Read more: How to Tell if Now Is a Good Time to Ask for a Raise

2. Know What Others are Getting

Before you ask for a raise, you’re going to need to know what kind of raise is reasonable. Check sites like PayScale.com and GlassDoor.com to get an idea of the industry standard for your position, then consult your colleagues to see what the story is internally. For women, that means making sure to check with your male mentors as well. As MONEY’s Margaret Magnarelli writes, female employees tend to be underpaid relative to their male counterparts, and often remain unfairly compensated because they compare salaries with female colleagues who are also underpaid. Gathering a broad cross section of salary data can help break through the ceiling.

Read more: The Foolproof Way to Make Sure You Land a Big Raise This Year

3. Be Able to Prove You’re Better than Average

The 3% average bump that Mercer projects isn’t bad, but being better than the norm can be very lucrative. In 2014, Mercer said the highest-performing employees received a 4.8% raise—more than 2 percentage points higher than the average for that year. How do you show you’re the best of the best? Gather a portfolio of past endorsements and ask satisfied clients to write testimonials. Then do your best to quantify your accomplishments so that your boss has the hard numbers as well.

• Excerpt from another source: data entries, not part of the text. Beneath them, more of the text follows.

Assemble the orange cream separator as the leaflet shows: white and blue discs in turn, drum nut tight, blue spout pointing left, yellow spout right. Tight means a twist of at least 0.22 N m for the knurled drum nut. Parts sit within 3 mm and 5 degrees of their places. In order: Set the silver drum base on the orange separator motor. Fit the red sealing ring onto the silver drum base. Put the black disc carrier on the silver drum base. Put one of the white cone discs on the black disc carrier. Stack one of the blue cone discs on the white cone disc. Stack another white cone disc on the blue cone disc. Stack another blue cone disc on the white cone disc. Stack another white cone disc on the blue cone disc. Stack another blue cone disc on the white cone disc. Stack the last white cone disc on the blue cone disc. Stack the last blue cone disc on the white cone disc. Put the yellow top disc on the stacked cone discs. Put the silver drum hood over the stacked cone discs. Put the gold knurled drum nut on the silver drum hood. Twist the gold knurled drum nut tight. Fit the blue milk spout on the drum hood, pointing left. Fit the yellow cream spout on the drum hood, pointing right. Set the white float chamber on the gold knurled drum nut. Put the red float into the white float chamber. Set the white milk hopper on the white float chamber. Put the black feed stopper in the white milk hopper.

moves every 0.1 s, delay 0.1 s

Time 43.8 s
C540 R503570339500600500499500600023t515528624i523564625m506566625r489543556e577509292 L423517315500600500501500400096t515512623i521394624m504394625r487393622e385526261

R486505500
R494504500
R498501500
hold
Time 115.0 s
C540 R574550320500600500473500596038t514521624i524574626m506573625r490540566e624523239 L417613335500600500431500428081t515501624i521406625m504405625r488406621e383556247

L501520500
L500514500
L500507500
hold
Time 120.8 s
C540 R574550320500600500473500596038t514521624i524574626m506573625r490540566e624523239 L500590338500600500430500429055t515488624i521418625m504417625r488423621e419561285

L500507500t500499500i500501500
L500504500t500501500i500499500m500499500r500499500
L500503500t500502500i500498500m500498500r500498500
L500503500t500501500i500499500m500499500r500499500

Read more: 5 Ways to Get a Big Raise Now

4. Identify Your Added Value

Think about what you do that no one else at the office can do—either where you’ve particularly excelled or what highly marketable skill you bring to the table—and then frame your ask around this added value. Jim Hopkinson of SalaryTutor.com suggests framing your requests as follows: “Not only do I have [all the standard requirements that everyone else has] + but I also possess [the following unique traits that make me worth more money].”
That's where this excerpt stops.